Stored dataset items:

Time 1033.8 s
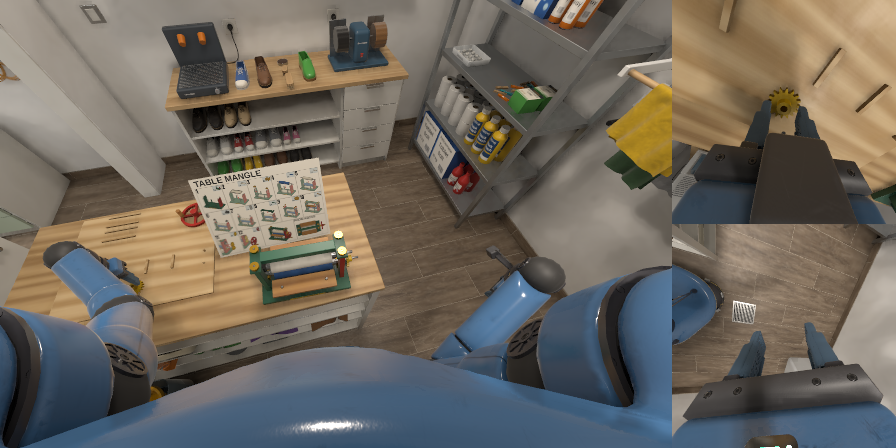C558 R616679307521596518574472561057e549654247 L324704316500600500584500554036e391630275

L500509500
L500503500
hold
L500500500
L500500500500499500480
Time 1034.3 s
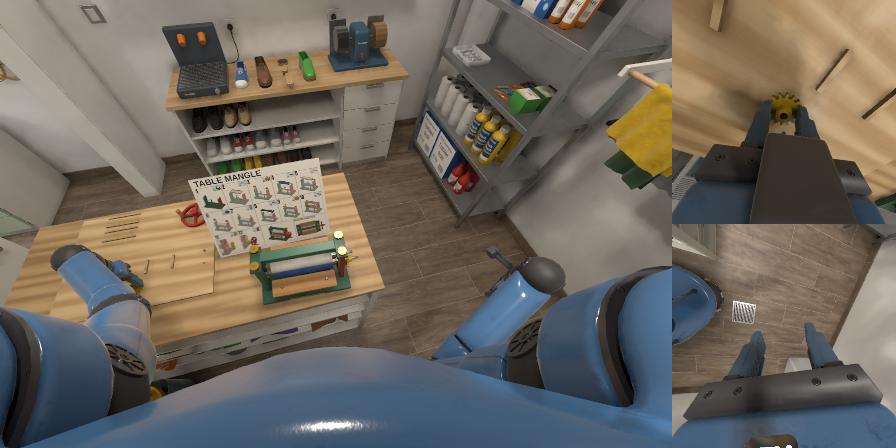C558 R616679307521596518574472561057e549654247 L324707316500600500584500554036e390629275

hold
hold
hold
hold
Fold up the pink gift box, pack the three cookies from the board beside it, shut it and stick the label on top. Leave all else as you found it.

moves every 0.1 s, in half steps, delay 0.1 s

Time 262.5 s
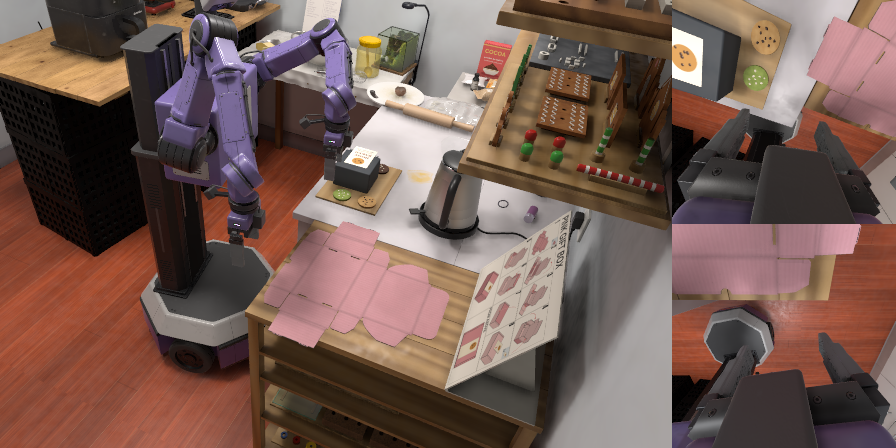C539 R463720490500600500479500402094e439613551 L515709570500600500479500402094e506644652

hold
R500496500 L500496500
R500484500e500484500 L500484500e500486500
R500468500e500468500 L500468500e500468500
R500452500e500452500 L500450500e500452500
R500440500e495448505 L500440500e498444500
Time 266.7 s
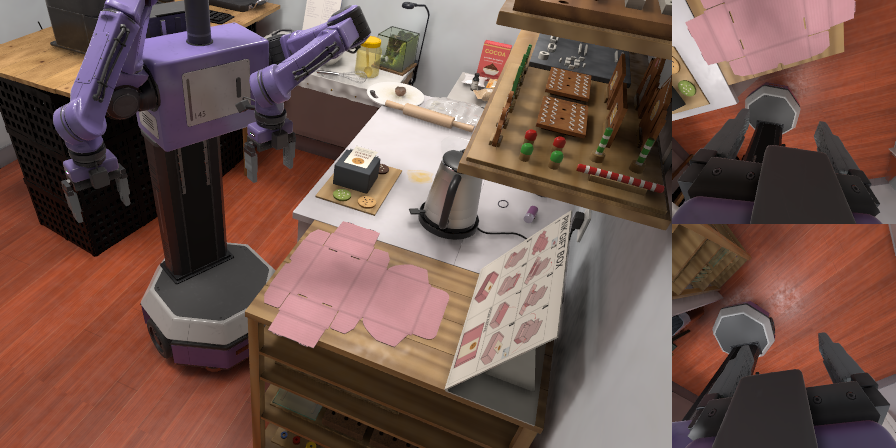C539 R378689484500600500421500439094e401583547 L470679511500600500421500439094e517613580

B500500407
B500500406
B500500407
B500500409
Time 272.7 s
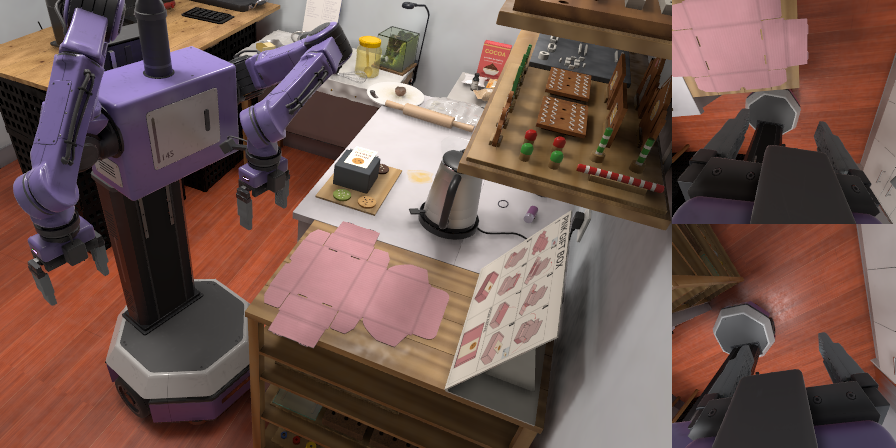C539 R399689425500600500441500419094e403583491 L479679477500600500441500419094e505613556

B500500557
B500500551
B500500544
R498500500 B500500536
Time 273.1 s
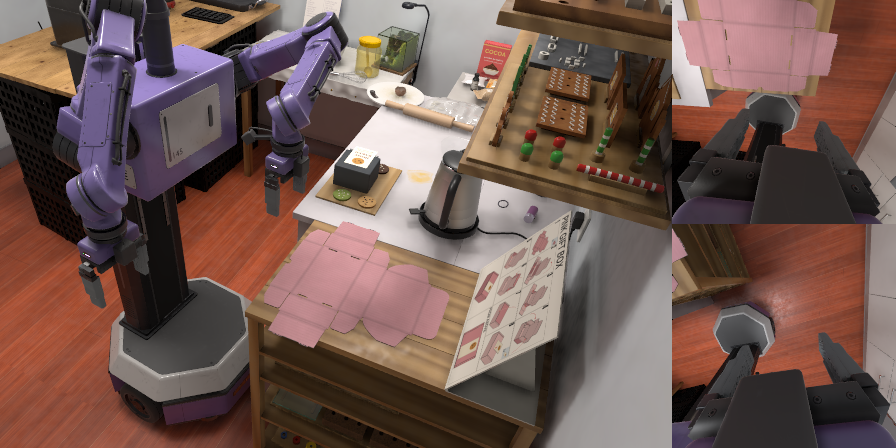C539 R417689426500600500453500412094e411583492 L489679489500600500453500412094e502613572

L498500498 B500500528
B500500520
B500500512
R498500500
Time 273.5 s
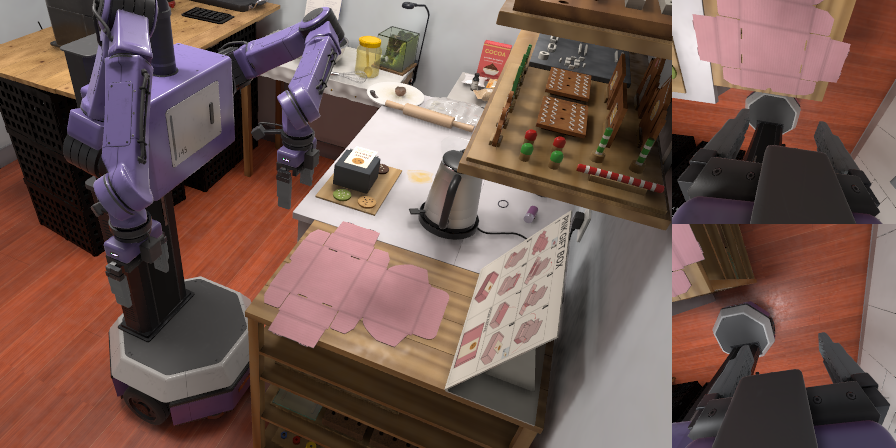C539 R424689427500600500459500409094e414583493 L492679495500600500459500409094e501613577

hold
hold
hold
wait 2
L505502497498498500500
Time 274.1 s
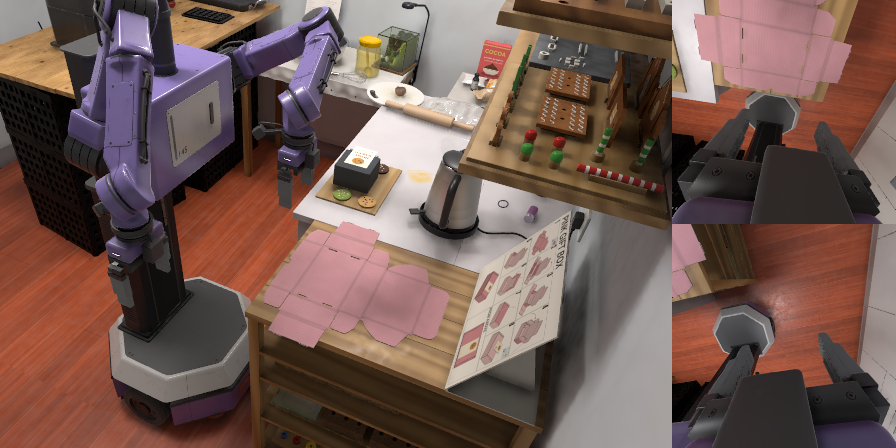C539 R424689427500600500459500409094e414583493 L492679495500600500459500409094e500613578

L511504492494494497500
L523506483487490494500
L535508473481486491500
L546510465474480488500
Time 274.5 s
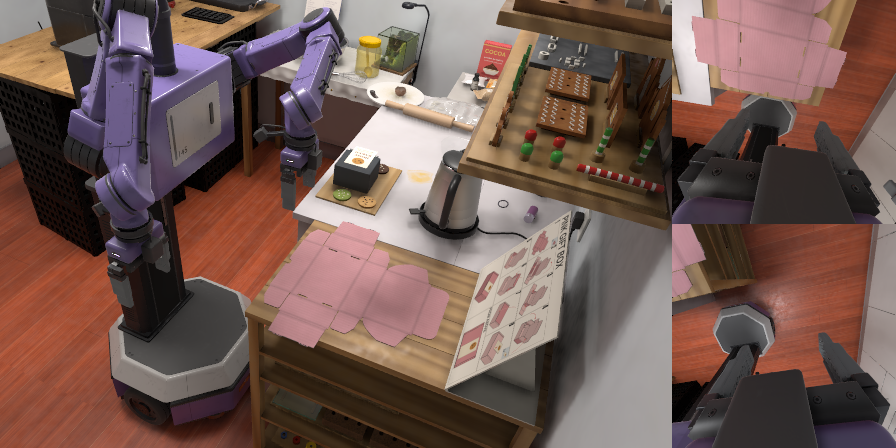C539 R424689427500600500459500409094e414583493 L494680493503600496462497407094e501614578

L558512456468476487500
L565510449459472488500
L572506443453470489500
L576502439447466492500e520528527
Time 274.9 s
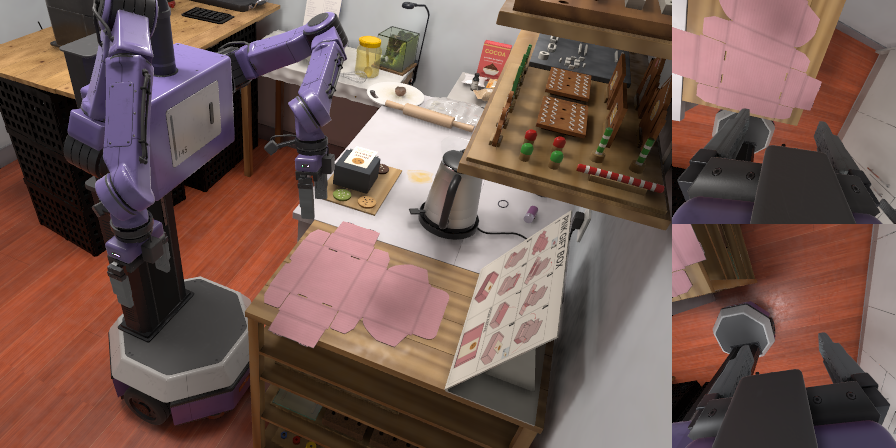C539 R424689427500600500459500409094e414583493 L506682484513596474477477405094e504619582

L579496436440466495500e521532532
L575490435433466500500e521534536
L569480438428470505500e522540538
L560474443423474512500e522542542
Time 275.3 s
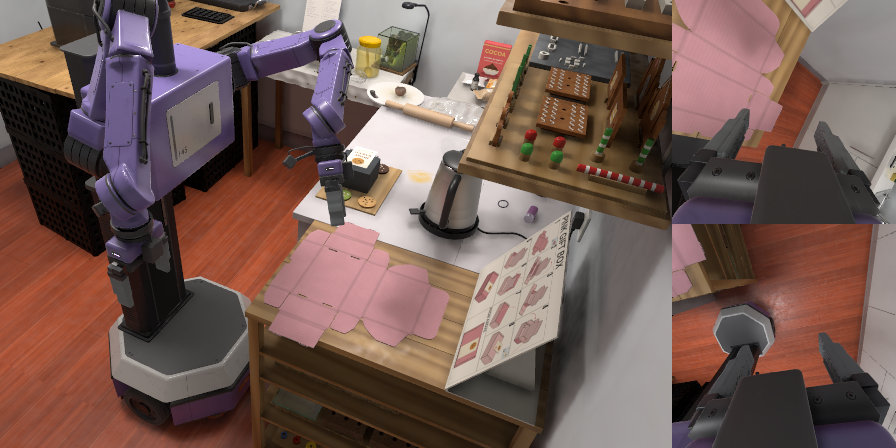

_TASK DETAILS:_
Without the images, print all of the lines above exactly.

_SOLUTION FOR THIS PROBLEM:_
Time 1033.8 s
C558 R616679307521596518574472561057e549654247 L324704316500600500584500554036e391630275

L500509500
L500503500
hold
L500500500
L500500500500499500480
Time 1034.3 s
C558 R616679307521596518574472561057e549654247 L324707316500600500584500554036e390629275

hold
hold
hold
hold
Fold up the pink gift box, pack the three cookies from the board beside it, shut it and stick the label on top. Leave all else as you found it.

moves every 0.1 s, in half steps, delay 0.1 s

Time 262.5 s
C539 R463720490500600500479500402094e439613551 L515709570500600500479500402094e506644652

hold
R500496500 L500496500
R500484500e500484500 L500484500e500486500
R500468500e500468500 L500468500e500468500
R500452500e500452500 L500450500e500452500
R500440500e495448505 L500440500e498444500
Time 266.7 s
C539 R378689484500600500421500439094e401583547 L470679511500600500421500439094e517613580

B500500407
B500500406
B500500407
B500500409
Time 272.7 s
C539 R399689425500600500441500419094e403583491 L479679477500600500441500419094e505613556

B500500557
B500500551
B500500544
R498500500 B500500536
Time 273.1 s
C539 R417689426500600500453500412094e411583492 L489679489500600500453500412094e502613572

L498500498 B500500528
B500500520
B500500512
R498500500
Time 273.5 s
C539 R424689427500600500459500409094e414583493 L492679495500600500459500409094e501613577

hold
hold
hold
wait 2
L505502497498498500500
Time 274.1 s
C539 R424689427500600500459500409094e414583493 L492679495500600500459500409094e500613578

L511504492494494497500
L523506483487490494500
L535508473481486491500
L546510465474480488500
Time 274.5 s
C539 R424689427500600500459500409094e414583493 L494680493503600496462497407094e501614578

L558512456468476487500
L565510449459472488500
L572506443453470489500
L576502439447466492500e520528527
Time 274.9 s
C539 R424689427500600500459500409094e414583493 L506682484513596474477477405094e504619582

L579496436440466495500e521532532
L575490435433466500500e521534536
L569480438428470505500e522540538
L560474443423474512500e522542542
Time 275.3 s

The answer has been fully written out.